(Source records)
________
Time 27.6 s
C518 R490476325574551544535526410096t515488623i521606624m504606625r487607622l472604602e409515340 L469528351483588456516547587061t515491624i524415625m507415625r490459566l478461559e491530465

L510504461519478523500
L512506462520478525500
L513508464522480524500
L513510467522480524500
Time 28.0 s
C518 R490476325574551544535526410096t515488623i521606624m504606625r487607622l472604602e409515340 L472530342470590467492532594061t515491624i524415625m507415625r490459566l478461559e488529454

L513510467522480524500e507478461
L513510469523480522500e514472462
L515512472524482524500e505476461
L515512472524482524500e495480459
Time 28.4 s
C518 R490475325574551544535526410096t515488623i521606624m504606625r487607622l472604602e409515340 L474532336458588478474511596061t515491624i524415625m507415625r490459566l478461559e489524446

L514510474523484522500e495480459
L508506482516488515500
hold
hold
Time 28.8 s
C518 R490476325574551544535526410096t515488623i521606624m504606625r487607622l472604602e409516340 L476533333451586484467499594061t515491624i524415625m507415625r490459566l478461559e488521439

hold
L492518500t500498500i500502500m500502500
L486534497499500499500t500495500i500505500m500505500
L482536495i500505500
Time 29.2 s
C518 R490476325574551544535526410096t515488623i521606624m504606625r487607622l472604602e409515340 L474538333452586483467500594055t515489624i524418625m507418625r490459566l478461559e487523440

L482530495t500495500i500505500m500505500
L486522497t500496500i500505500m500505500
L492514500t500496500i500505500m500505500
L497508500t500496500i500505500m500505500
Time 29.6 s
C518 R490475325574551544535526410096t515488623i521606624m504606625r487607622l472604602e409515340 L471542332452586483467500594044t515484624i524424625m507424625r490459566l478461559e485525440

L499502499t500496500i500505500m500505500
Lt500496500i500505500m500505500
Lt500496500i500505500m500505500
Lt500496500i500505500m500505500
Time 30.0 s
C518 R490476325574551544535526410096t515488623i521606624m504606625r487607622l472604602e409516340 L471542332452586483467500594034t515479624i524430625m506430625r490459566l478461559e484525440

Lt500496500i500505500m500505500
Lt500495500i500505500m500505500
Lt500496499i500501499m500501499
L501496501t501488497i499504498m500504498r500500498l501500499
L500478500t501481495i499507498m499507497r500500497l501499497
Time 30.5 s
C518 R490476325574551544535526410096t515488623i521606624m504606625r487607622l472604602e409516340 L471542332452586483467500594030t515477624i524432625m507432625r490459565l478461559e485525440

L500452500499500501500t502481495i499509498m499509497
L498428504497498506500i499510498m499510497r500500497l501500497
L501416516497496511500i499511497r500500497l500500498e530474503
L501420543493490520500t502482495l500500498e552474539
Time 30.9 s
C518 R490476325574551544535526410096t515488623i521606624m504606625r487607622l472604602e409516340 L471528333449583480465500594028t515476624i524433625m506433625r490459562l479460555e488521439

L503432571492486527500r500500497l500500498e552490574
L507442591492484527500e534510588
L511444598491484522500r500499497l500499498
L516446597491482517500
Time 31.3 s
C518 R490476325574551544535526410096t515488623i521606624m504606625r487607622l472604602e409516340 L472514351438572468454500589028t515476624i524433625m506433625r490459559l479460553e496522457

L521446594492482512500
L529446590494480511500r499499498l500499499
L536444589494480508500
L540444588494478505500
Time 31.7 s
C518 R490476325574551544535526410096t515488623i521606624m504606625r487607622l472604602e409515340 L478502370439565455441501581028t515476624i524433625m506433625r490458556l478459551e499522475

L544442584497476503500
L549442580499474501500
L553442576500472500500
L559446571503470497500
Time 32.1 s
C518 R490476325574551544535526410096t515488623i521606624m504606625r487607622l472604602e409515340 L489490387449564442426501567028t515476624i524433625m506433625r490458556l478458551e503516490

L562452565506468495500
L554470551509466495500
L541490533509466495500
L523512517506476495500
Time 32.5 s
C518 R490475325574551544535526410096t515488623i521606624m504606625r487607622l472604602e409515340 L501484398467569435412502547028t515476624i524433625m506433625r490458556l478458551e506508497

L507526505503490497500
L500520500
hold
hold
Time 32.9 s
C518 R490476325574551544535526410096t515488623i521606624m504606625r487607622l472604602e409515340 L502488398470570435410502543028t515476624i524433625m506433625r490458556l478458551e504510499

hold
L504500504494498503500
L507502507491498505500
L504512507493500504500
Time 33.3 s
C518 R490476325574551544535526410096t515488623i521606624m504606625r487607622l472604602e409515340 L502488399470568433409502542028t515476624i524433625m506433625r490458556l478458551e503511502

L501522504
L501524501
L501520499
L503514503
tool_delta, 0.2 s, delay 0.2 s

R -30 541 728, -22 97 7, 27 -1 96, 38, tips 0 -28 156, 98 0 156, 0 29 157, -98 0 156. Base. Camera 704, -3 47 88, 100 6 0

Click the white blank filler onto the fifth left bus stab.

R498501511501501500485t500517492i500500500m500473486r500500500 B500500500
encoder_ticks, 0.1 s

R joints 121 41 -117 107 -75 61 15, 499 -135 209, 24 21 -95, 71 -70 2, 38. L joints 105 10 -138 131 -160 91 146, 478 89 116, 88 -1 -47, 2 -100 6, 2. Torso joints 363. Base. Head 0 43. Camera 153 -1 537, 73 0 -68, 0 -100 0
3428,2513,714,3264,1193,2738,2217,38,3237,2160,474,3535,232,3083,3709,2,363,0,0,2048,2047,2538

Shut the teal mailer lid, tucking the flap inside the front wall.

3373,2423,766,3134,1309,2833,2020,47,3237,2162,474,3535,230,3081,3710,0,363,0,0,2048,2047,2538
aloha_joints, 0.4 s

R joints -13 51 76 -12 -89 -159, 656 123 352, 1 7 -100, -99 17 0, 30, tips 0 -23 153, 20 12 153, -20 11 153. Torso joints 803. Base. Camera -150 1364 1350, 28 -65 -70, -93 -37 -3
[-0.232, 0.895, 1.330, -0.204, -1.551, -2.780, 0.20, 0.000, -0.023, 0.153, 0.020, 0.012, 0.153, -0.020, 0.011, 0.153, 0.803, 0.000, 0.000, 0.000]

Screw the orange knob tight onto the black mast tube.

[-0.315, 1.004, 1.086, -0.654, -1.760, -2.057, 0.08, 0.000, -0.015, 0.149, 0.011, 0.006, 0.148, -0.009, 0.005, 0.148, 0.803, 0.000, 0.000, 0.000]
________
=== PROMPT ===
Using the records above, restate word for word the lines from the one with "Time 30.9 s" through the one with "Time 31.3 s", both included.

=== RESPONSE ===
Time 30.9 s
C518 R490476325574551544535526410096t515488623i521606624m504606625r487607622l472604602e409516340 L471528333449583480465500594028t515476624i524433625m506433625r490459562l479460555e488521439

L503432571492486527500r500500497l500500498e552490574
L507442591492484527500e534510588
L511444598491484522500r500499497l500499498
L516446597491482517500
Time 31.3 s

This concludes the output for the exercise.